Making Unequal Distributions

You might feel that your youngest daughter is a better child than your oldest son, but likely your oldest son doesn’t feel that way. Be very deliberate if you are going to leave unequal bequests. Discuss this with your professional advisers as it can be a very delicate matter. Consult with a mental health expert to also evaluate options for how to handle the disparity and attendant issues. Mishandling this can result in war between your heirs. That should be avoided. Sometimes there are simple ways to address a desire, or even need (e.g., a child with greater needs as discussed above), to have a disparate distributions. Some families have open discussions as to the reasons a particular child may need more and everyone is on board. Likely, those open and frank discussions may avoid later conflict. But sometimes any preparatory measures may be to little or no avail. There may be ways to accomplish the same objectives with less afront. For example, parents believe that they would like to bequeath $1 million extra to their oldest daughter because their younger son married a very wealthy spouse and himself has been very successful financially. They worry, however, that their sense of “fairness” will never be shared by their son. So instead of having a will leaving a disparate distribution, they purchase a $1 million life insurance policy on their lives (or one of their lives) which they have their son own (or a trust for his benefit). They pay the premiums each year. While their daughter might figure out that there has been a disparate distribution, this approach is certain less “in the face of” their daughter. In fact, the will can now bequeath the estate equally to the two children. Sometimes, a little creativity can lessen the risks of later disputes.

Not Updating Accounts and Beneficiary Designations

Another easy way to wreak havoc with your plan and create issues with your heirs is failing to keep account ownership and beneficiary designations both current and coordinated. A common problem created about this seems so obvious that it should not happen, but it does. Mom has two children and names her oldest as the beneficiary of one brokerage account, and her youngest the beneficiary of her second brokerage account. The account balances are equal. Mom pays for her living expenses out of the first account whose balance declines while the second brokerage account grows in value. Unintentionally the youngest child gets an increasingly large share of her estate as time goes on. This is simply poor planning.
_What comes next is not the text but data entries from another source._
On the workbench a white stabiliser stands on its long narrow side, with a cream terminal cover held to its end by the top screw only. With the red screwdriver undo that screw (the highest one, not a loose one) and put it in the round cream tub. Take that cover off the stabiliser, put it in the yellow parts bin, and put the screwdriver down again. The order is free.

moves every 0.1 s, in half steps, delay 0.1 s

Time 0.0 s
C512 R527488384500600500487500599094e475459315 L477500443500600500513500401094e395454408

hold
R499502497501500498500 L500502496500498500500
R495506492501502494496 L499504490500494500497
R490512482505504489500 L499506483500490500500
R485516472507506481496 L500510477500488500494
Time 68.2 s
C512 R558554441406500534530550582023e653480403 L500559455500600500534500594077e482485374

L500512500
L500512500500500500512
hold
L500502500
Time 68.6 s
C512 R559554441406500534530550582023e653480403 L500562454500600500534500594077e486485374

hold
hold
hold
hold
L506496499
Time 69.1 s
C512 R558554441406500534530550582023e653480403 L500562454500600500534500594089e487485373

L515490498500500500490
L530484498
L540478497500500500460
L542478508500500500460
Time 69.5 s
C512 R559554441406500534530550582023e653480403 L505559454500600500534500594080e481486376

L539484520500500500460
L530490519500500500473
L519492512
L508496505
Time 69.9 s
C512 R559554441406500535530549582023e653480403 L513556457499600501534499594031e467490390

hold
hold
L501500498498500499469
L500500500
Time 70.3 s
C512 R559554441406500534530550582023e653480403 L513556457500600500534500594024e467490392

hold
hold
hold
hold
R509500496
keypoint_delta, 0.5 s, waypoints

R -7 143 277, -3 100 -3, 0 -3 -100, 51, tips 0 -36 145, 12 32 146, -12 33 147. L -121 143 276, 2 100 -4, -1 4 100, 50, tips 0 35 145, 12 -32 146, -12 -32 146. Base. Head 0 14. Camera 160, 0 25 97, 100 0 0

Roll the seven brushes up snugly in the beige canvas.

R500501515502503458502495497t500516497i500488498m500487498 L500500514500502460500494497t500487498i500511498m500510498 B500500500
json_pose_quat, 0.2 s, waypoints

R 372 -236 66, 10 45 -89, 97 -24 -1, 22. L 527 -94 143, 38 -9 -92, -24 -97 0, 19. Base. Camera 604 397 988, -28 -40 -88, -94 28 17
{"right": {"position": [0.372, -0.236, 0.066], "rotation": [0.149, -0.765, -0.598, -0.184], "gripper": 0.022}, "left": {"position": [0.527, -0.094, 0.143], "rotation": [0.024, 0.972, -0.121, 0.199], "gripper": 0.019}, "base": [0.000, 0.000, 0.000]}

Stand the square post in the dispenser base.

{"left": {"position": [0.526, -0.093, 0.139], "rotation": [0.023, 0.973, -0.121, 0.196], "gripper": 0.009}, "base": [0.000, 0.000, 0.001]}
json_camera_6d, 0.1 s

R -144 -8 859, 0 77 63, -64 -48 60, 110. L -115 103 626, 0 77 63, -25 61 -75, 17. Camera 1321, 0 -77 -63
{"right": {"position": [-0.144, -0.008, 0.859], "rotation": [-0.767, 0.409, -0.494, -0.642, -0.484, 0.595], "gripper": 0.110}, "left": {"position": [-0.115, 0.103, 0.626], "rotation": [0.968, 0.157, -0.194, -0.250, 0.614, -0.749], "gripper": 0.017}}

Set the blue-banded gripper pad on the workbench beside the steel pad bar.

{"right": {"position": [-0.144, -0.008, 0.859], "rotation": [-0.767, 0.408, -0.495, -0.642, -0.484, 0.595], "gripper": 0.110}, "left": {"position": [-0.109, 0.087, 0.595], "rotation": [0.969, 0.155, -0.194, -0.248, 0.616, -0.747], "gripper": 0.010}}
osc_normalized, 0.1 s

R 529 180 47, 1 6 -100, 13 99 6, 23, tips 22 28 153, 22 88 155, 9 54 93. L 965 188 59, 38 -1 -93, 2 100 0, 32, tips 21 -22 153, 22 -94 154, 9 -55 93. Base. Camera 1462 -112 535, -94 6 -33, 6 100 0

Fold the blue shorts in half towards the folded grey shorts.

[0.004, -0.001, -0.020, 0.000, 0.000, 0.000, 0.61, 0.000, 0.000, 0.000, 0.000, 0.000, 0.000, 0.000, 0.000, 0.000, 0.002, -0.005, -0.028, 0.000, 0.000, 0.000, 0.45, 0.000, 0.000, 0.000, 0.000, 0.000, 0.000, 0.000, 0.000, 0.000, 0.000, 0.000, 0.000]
This might happen from a misplaced priority on avoiding probate. Using joint accounts or pay on death accounts can avoid probate. But it also can lead to unintended dispositive results. For younger parents that try these simple approaches to avoiding probate, what happens if they have two children listed on various accounts or IRA beneficiary designations, but then they have a third children and don’t get around to updating account titles or beneficiary designations.

A key point from the above examples is to illustrate that it is not only your will that is important to minimize estate disputes or angst amongst beneficiaries. You need to consider all of your assets and how they are owned and what is contained in beneficiary designation forms.